Brief Bioinform. 2021 May 20;22(3). doi: 10.1093/bib/bbaa068.
In recent years, high-throughput experimental techniques have significantly enhanced the accuracy and coverage of protein-protein interaction identification, including human-pathogen protein-protein interactions (HP-PPIs). Despite this progress, experimental methods are, in general, expensive in terms of both time and labour costs, especially considering that there are enormous amounts of potential protein-interacting partners. Developing computational methods to predict interactions between human and bacteria pathogen has thus become critical and meaningful, in both facilitating the detection of interactions and mining incomplete interaction maps. In this paper, we present a systematic evaluation of machine learning-based computational methods for human-bacterium protein-protein interactions (HB-PPIs). We first reviewed a vast number of publicly available databases of HP-PPIs and then critically evaluate the availability of these databases. Benefitting from its well-structured nature, we subsequently preprocess the data and identified six bacterium pathogens that could be used to study bacterium subjects in which a human was the host. Additionally, we thoroughly reviewed the literature on 'host-pathogen interactions' whereby existing models were summarized that we used to jointly study the impact of different feature representation algorithms and evaluate the performance of existing machine learning computational models.
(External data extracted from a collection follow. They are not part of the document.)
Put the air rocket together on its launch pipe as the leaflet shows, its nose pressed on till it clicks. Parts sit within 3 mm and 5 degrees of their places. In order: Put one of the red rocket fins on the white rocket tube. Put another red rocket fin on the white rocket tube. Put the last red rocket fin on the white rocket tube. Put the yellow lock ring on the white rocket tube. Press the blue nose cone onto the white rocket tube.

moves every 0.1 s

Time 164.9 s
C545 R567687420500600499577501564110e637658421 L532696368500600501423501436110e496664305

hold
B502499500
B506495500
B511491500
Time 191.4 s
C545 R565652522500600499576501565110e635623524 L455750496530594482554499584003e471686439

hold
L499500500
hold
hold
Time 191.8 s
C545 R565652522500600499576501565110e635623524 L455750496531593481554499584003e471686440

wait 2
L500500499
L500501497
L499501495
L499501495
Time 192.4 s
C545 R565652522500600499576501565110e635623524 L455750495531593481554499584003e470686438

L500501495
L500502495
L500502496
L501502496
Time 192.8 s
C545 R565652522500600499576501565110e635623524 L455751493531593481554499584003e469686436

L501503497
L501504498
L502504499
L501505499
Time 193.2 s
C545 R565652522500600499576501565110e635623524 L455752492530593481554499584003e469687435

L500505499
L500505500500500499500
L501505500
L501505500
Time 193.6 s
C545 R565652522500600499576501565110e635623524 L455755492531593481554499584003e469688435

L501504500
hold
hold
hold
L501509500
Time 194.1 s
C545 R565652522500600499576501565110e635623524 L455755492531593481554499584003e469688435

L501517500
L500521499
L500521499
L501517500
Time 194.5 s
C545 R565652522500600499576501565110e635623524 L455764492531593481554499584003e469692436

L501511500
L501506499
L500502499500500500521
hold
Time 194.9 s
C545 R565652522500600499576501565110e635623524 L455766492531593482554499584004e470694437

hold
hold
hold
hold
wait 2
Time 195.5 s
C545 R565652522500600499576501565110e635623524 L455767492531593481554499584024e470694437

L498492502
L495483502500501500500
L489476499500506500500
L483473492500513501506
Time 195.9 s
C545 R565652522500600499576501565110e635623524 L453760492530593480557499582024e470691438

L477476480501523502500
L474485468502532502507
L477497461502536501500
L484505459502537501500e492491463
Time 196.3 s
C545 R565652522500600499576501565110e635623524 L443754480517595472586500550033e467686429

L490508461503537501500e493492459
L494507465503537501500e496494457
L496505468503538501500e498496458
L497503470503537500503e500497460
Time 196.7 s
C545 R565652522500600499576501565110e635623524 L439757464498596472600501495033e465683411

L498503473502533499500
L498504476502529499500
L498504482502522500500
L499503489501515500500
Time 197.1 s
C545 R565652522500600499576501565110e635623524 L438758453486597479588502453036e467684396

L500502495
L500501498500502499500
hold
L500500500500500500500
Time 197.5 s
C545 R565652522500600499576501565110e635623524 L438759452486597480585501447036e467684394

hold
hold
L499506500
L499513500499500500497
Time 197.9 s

Owing to the abundance of sequence information and the limited scale of other protein-related information, we adopted the primary protocol from the literature and dedicated our analysis to a comprehensive assessment of sequence information and machine learning models. A systematic evaluation of machine learning models and a wide range of feature representation algorithms based on sequence information are presented as a comparison survey towards the prediction performance evaluation of HB-PPIs.
近年来,高通量实验技术显著提高了蛋白质-蛋白质相互作用识别的准确性和覆盖范围,包括人类病原体蛋白质-蛋白质相互作用(HP-PPIs)。尽管取得了这些进展,但实验方法在时间和劳动力成本方面通常都很昂贵,特别是考虑到有大量潜在的蛋白质相互作用伙伴。因此,开发用于预测人类和细菌病原体之间相互作用的计算方法变得至关重要且有意义,这有助于检测相互作用和挖掘不完整的相互作用图谱。在本文中,我们对基于机器学习的人类-细菌蛋白质-蛋白质相互作用(HB-PPIs)计算方法进行了系统评估。我们首先回顾了大量公开的 HP-PPIs 数据库,然后批判性地评估了这些数据库的可用性。得益于其良好的结构化性质,我们随后对数据进行预处理,并确定了六个可以用于研究以人类为宿主的细菌病原体的细菌病原体。此外,我们还对“宿主-病原体相互作用”的文献进行了深入回顾,总结了现有的模型,我们使用这些模型共同研究不同特征表示算法的影响,并评估现有机器学习计算模型的性能。由于序列信息丰富,而其他与蛋白质相关的信息规模有限,我们采用了文献中的主要方案,并将分析重点放在全面评估序列信息和机器学习模型上。基于序列信息的机器学习模型和广泛的特征表示算法的系统评估作为 HB-PPIs 预测性能评估的比较调查呈现。